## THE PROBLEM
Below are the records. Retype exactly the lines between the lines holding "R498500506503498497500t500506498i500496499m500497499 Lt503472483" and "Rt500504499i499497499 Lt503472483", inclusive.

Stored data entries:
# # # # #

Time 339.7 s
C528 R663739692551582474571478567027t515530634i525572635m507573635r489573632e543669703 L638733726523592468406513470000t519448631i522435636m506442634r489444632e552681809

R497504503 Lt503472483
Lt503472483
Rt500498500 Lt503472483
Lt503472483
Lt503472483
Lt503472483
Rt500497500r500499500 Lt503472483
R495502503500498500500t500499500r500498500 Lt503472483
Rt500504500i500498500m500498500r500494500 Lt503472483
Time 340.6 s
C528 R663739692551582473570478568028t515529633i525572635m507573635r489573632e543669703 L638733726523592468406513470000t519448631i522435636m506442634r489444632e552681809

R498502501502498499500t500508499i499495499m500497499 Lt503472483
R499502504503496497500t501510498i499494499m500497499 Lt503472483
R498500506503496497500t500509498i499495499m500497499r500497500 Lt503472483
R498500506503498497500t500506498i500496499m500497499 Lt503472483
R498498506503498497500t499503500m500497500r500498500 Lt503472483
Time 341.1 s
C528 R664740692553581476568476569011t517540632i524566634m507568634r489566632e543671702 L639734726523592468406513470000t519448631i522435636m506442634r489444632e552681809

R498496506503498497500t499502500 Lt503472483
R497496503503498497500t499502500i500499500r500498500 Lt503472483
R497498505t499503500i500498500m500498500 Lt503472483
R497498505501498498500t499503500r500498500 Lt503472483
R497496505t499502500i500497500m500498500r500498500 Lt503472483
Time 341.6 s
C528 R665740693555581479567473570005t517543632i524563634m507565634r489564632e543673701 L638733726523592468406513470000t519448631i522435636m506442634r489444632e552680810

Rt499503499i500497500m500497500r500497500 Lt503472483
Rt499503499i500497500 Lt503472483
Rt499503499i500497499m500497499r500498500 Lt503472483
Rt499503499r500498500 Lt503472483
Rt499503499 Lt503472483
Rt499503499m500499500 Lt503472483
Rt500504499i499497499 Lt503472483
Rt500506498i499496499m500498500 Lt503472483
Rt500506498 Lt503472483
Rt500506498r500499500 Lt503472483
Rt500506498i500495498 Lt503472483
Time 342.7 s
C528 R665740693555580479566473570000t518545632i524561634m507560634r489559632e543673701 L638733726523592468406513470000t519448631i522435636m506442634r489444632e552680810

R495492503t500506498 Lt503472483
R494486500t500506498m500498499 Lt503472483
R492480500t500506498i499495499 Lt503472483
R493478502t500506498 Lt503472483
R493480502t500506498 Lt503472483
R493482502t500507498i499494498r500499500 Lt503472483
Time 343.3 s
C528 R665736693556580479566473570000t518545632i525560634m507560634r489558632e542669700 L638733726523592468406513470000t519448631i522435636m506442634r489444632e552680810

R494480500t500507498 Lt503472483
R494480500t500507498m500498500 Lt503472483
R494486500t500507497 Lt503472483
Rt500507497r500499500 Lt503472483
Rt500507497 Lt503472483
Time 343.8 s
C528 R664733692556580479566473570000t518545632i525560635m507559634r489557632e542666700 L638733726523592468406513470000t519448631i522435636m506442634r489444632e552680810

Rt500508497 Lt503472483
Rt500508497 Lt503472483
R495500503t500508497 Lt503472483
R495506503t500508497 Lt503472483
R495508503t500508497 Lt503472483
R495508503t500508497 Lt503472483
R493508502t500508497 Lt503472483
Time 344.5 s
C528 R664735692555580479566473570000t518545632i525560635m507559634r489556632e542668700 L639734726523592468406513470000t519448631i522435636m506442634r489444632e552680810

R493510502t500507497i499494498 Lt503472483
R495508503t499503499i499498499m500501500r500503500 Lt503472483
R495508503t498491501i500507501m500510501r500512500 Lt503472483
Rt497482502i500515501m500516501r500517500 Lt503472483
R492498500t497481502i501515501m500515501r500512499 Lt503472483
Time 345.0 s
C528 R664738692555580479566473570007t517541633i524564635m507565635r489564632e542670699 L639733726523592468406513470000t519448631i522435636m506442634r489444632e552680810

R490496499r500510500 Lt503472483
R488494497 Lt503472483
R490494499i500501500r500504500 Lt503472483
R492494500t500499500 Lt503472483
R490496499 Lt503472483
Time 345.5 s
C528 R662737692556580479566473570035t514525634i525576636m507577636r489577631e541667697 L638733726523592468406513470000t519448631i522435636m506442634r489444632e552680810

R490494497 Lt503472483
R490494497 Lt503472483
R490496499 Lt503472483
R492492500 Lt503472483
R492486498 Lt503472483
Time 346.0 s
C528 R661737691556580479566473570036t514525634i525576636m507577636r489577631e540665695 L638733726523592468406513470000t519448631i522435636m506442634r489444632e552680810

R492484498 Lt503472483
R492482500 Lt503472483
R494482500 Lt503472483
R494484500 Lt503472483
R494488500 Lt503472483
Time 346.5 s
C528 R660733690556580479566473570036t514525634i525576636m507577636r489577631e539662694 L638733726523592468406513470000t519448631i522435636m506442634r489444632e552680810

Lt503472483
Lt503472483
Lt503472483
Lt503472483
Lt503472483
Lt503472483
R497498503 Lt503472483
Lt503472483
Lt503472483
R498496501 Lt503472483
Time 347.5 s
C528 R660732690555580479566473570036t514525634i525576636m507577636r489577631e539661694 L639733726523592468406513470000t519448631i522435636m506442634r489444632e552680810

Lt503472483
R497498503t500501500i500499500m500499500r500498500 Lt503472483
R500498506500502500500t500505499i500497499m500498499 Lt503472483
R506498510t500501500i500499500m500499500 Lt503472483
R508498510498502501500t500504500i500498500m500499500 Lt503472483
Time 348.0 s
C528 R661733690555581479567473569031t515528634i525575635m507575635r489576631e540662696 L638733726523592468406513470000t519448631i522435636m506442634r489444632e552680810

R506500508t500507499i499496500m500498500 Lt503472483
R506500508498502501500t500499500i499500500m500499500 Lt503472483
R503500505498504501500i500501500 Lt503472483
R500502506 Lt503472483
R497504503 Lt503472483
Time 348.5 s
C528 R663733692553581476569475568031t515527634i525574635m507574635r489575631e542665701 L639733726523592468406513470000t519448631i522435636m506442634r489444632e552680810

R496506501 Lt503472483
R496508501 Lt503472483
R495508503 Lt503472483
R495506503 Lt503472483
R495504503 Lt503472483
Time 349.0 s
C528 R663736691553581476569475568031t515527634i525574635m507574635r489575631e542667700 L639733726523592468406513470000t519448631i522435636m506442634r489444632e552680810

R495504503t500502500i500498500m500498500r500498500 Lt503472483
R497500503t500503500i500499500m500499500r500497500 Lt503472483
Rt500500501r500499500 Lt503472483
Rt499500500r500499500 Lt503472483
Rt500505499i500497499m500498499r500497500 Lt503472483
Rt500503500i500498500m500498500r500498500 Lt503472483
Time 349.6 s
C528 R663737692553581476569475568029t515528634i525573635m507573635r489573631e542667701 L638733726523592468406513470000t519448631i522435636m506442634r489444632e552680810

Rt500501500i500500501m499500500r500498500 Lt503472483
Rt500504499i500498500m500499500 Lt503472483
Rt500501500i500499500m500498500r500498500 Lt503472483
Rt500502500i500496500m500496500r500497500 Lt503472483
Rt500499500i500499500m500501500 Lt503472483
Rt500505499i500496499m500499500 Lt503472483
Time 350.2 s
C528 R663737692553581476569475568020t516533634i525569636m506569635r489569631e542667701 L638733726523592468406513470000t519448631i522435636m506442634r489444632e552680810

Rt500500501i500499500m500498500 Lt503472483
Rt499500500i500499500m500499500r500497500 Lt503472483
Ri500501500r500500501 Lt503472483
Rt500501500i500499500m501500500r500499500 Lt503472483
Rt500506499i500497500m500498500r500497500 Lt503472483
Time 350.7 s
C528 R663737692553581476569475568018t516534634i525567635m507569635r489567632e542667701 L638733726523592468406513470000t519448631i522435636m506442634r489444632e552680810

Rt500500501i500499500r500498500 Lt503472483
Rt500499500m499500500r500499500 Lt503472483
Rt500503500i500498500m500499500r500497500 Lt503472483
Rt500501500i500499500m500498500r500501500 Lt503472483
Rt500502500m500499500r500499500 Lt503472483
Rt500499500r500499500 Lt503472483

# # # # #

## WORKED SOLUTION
R498500506503498497500t500506498i500496499m500497499 Lt503472483
R498498506503498497500t499503500m500497500r500498500 Lt503472483
Time 341.1 s
C528 R664740692553581476568476569011t517540632i524566634m507568634r489566632e543671702 L639734726523592468406513470000t519448631i522435636m506442634r489444632e552681809

R498496506503498497500t499502500 Lt503472483
R497496503503498497500t499502500i500499500r500498500 Lt503472483
R497498505t499503500i500498500m500498500 Lt503472483
R497498505501498498500t499503500r500498500 Lt503472483
R497496505t499502500i500497500m500498500r500498500 Lt503472483
Time 341.6 s
C528 R665740693555581479567473570005t517543632i524563634m507565634r489564632e543673701 L638733726523592468406513470000t519448631i522435636m506442634r489444632e552680810

Rt499503499i500497500m500497500r500497500 Lt503472483
Rt499503499i500497500 Lt503472483
Rt499503499i500497499m500497499r500498500 Lt503472483
Rt499503499r500498500 Lt503472483
Rt499503499 Lt503472483
Rt499503499m500499500 Lt503472483
Rt500504499i499497499 Lt503472483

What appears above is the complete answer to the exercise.